= Al Jafr prison =

Former Jordanian prison

Al Jafr prison was, until its closure in December 2006, one of the most notorious prisons in Jordan's penal system. It was built in 1953, 256 km south of Amman, the capital of Jordan. In the mid twentieth century it held members of leftist political parties. They were imprisoned in Al Jafr after being found guilty of planning or involvement in various attempted coups d'état. Al Jafr later housed common criminals, but remained a symbol of the turbulent 1950s and 1960s.

In 2006, The National Centre for Human Rights (NCHR) investigated prison conditions in all of Jordan's ten correctional facilities. It found conditions in Al Jafr to be abysmal in terms of the level of care and service provided to inmates. In a report released to the Jordanian public, the NCHR noted that the prison suffered from lack of oversight, unsanitary conditions, and lacked adequate medical, psychological, social, educational and sports and rehabilitation facilities. Its report also revealed regular occurrences of prison brutality. It recommended the closure of the prison.

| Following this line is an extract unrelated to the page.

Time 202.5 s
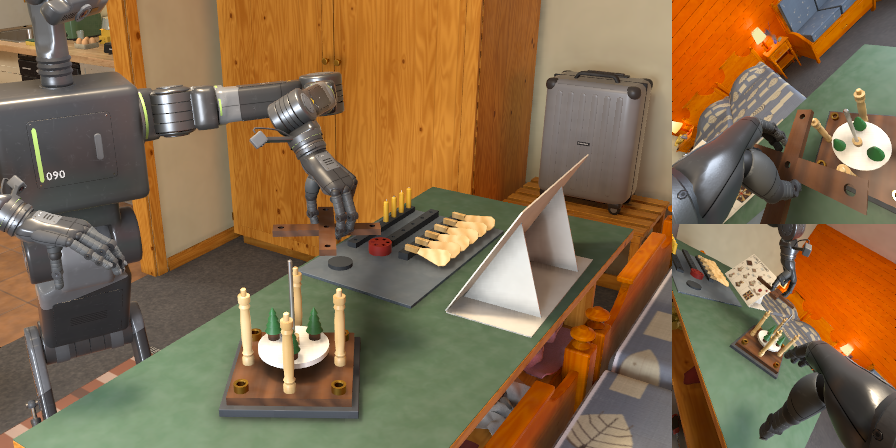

On 17 December 2006, the kingdom's monarch, King Abdullah II, during a visit to the NCHR, ordered the prison closed and recommended that authorities rehabilitate the facility as a vocational training centre. Al Jafr Prison's 190 inmates were transferred to other facilities on 18 December 2006. An NCHR inspection of the grounds in March 2007 found the facility empty except for personnel guarding the facility.

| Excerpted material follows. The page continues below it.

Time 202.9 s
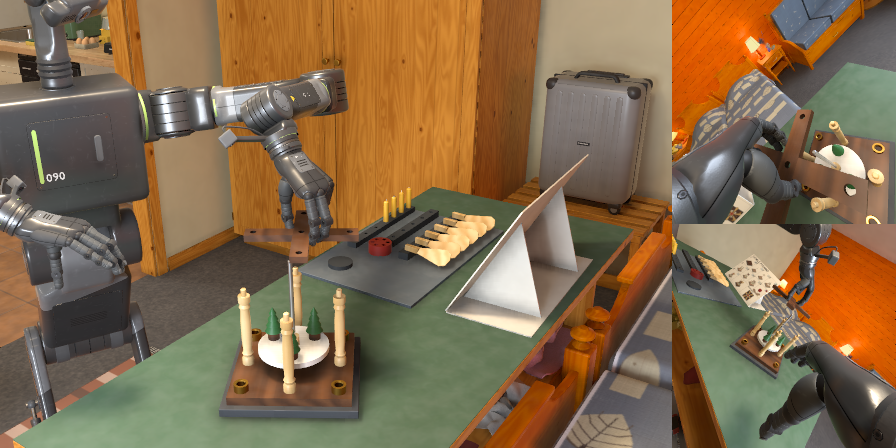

The closure of Al Jafr is the most prominent achievement of Jordan's $34 million penal reform programme now underway. The plan targets an overhaul of existing prison infrastructure, the construction of new facilities to ease over-crowding and the institutionalization of correctional and rehabilitation programmes for inmates.

Jordan's 10 correctional facilities hold approximately 6,000 inmates.